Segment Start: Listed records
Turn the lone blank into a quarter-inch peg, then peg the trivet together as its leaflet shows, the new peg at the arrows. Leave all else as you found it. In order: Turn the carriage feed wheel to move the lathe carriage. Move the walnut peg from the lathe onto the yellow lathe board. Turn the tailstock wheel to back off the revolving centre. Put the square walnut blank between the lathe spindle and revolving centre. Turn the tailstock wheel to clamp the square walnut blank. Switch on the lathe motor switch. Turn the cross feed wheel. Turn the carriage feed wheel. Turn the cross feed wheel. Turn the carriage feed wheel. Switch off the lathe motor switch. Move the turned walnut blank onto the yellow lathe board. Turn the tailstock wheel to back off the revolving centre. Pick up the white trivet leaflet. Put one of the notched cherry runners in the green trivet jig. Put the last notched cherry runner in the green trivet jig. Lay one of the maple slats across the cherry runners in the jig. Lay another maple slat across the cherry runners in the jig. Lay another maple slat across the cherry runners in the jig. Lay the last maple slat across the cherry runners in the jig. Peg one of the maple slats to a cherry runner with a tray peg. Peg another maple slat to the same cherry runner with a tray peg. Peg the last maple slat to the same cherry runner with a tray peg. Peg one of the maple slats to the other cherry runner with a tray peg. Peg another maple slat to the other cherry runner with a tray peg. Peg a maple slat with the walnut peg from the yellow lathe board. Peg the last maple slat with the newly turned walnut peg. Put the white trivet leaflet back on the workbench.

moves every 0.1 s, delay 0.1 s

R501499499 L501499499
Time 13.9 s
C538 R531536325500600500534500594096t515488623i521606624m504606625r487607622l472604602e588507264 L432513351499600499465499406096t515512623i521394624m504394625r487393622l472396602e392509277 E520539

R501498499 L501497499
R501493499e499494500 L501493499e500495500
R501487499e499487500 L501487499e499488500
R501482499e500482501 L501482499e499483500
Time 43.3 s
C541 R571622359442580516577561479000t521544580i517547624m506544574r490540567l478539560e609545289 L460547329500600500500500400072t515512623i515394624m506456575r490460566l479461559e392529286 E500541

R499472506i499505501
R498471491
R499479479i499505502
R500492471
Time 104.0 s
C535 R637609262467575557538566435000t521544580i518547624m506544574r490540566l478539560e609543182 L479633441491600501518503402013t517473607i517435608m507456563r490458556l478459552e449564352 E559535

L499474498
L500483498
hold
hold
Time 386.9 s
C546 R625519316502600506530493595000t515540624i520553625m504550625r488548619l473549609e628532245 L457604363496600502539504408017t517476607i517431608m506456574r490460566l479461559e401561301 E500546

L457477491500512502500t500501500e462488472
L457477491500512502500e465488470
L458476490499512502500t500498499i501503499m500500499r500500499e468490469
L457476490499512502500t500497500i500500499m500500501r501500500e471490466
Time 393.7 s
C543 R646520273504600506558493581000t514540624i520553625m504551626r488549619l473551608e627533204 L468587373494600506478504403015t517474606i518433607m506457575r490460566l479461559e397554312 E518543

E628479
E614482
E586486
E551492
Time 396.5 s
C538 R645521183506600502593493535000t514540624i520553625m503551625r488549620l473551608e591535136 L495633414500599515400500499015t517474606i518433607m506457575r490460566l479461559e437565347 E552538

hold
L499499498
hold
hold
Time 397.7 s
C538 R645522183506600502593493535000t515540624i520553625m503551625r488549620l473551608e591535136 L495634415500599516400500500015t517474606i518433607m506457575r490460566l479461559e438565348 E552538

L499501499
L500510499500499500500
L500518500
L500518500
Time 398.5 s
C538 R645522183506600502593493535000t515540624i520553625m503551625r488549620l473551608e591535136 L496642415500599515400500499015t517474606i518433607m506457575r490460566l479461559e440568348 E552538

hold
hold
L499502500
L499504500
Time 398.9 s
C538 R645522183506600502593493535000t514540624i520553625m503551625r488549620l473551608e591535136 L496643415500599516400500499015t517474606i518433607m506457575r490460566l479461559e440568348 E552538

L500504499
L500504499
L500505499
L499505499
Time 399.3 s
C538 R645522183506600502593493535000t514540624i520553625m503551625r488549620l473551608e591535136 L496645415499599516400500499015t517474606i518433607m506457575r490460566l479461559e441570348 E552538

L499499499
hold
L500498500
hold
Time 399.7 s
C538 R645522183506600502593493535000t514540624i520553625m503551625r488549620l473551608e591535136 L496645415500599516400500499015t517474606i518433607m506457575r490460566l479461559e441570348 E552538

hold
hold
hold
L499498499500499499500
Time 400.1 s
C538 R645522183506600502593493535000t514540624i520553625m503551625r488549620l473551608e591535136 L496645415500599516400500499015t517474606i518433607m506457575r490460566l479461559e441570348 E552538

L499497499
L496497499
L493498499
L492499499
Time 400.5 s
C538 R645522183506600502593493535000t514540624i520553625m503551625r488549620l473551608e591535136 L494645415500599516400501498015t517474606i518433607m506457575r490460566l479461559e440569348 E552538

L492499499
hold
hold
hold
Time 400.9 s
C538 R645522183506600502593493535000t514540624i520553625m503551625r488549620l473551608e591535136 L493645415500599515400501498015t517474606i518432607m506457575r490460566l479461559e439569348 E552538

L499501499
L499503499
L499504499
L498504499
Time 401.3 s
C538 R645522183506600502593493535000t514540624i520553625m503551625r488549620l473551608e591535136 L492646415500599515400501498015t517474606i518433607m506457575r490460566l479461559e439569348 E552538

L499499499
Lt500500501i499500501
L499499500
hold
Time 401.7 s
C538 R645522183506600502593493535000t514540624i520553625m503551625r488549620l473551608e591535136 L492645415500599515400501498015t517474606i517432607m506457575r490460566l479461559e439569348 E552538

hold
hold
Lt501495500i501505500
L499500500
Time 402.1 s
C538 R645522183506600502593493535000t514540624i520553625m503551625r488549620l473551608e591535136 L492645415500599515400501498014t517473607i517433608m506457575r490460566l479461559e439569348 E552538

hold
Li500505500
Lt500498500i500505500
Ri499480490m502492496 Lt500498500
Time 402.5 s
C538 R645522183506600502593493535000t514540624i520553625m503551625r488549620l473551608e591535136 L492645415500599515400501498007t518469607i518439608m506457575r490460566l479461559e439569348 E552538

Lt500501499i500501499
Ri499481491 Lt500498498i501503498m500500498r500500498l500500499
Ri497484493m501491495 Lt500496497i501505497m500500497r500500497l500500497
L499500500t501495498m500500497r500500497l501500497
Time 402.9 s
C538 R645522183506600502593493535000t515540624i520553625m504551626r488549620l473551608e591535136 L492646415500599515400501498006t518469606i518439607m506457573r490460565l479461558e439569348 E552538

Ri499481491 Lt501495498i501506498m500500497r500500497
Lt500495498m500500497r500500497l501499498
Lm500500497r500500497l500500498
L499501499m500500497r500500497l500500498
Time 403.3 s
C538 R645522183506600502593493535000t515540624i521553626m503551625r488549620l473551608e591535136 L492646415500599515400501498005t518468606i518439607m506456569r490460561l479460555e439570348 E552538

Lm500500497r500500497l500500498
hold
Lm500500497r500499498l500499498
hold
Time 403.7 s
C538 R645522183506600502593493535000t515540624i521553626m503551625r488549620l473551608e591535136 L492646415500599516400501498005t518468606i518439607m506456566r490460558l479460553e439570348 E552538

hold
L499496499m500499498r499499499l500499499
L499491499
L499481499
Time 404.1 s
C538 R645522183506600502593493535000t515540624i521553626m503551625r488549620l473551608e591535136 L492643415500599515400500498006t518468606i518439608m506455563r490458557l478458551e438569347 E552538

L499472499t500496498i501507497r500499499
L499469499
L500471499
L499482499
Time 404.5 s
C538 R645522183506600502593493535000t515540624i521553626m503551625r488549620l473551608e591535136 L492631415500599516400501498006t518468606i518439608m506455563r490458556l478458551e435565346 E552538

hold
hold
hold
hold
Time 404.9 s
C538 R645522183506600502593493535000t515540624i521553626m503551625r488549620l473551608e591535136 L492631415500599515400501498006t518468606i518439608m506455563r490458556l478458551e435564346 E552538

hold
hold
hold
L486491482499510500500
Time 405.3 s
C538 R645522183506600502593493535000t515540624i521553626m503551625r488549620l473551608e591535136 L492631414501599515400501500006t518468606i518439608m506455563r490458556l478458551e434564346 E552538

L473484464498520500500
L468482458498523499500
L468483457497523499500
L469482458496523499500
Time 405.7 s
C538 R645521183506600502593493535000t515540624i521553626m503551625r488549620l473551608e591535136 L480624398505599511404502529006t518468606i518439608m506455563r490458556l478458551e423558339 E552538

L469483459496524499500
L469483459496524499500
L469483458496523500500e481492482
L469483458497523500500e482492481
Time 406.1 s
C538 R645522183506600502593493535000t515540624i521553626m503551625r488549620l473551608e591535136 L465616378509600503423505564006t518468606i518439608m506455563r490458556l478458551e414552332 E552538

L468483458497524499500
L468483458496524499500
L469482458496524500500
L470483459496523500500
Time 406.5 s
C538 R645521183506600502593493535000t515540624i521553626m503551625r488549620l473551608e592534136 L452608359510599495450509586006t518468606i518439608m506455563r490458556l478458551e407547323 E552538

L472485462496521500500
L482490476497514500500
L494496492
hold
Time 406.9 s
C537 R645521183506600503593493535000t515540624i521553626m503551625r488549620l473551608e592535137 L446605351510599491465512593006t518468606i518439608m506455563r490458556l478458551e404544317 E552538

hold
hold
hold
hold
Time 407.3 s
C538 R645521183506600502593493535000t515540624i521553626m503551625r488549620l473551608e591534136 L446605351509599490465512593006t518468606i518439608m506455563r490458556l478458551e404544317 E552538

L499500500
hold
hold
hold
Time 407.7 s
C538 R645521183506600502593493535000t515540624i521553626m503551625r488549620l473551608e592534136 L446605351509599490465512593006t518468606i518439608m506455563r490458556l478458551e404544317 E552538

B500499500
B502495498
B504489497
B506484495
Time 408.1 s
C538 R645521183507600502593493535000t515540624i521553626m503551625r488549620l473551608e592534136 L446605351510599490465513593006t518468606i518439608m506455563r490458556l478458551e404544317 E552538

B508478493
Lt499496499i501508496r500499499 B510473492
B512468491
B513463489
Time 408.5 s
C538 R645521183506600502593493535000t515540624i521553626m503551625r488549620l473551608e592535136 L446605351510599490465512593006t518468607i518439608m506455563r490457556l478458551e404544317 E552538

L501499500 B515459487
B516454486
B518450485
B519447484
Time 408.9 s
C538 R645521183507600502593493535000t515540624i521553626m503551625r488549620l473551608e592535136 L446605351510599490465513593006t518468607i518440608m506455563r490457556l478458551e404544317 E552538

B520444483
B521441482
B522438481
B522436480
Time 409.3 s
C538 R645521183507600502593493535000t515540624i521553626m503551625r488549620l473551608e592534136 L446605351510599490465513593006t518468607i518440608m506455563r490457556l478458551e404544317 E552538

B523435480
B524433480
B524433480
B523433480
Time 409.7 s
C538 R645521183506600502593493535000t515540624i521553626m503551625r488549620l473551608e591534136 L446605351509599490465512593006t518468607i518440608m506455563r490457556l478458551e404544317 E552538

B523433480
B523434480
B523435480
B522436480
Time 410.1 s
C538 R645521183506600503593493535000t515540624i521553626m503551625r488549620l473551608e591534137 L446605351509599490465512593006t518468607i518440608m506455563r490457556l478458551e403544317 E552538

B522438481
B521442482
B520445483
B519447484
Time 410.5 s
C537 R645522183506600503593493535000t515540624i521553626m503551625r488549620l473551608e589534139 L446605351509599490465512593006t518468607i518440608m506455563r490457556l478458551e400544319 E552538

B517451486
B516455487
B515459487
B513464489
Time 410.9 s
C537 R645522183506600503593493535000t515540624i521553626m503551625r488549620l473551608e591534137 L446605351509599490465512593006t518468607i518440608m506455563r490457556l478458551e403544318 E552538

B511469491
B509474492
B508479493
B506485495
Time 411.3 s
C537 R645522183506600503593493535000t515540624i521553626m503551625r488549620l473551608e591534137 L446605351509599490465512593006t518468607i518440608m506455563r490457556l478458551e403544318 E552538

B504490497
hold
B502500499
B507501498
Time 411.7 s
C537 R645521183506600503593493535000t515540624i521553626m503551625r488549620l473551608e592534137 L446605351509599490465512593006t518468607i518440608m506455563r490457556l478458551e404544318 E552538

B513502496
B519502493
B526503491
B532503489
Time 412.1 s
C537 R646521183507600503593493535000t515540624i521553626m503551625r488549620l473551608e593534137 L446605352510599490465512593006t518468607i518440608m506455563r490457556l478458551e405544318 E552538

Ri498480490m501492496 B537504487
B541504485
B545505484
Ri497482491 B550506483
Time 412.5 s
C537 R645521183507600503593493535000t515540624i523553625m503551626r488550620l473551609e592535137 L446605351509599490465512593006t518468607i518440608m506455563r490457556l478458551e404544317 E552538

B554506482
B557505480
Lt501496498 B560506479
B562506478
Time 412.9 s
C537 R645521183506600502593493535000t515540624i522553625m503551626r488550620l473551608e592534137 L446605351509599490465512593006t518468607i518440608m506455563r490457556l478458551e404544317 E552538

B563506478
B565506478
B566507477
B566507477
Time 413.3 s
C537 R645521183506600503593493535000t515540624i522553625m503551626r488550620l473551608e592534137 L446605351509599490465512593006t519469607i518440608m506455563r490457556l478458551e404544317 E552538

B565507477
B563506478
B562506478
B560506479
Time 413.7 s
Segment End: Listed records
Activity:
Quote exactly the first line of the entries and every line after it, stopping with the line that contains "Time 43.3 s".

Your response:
Turn the lone blank into a quarter-inch peg, then peg the trivet together as its leaflet shows, the new peg at the arrows. Leave all else as you found it. In order: Turn the carriage feed wheel to move the lathe carriage. Move the walnut peg from the lathe onto the yellow lathe board. Turn the tailstock wheel to back off the revolving centre. Put the square walnut blank between the lathe spindle and revolving centre. Turn the tailstock wheel to clamp the square walnut blank. Switch on the lathe motor switch. Turn the cross feed wheel. Turn the carriage feed wheel. Turn the cross feed wheel. Turn the carriage feed wheel. Switch off the lathe motor switch. Move the turned walnut blank onto the yellow lathe board. Turn the tailstock wheel to back off the revolving centre. Pick up the white trivet leaflet. Put one of the notched cherry runners in the green trivet jig. Put the last notched cherry runner in the green trivet jig. Lay one of the maple slats across the cherry runners in the jig. Lay another maple slat across the cherry runners in the jig. Lay another maple slat across the cherry runners in the jig. Lay the last maple slat across the cherry runners in the jig. Peg one of the maple slats to a cherry runner with a tray peg. Peg another maple slat to the same cherry runner with a tray peg. Peg the last maple slat to the same cherry runner with a tray peg. Peg one of the maple slats to the other cherry runner with a tray peg. Peg another maple slat to the other cherry runner with a tray peg. Peg a maple slat with the walnut peg from the yellow lathe board. Peg the last maple slat with the newly turned walnut peg. Put the white trivet leaflet back on the workbench.

moves every 0.1 s, delay 0.1 s

R501499499 L501499499
Time 13.9 s
C538 R531536325500600500534500594096t515488623i521606624m504606625r487607622l472604602e588507264 L432513351499600499465499406096t515512623i521394624m504394625r487393622l472396602e392509277 E520539

R501498499 L501497499
R501493499e499494500 L501493499e500495500
R501487499e499487500 L501487499e499488500
R501482499e500482501 L501482499e499483500
Time 43.3 s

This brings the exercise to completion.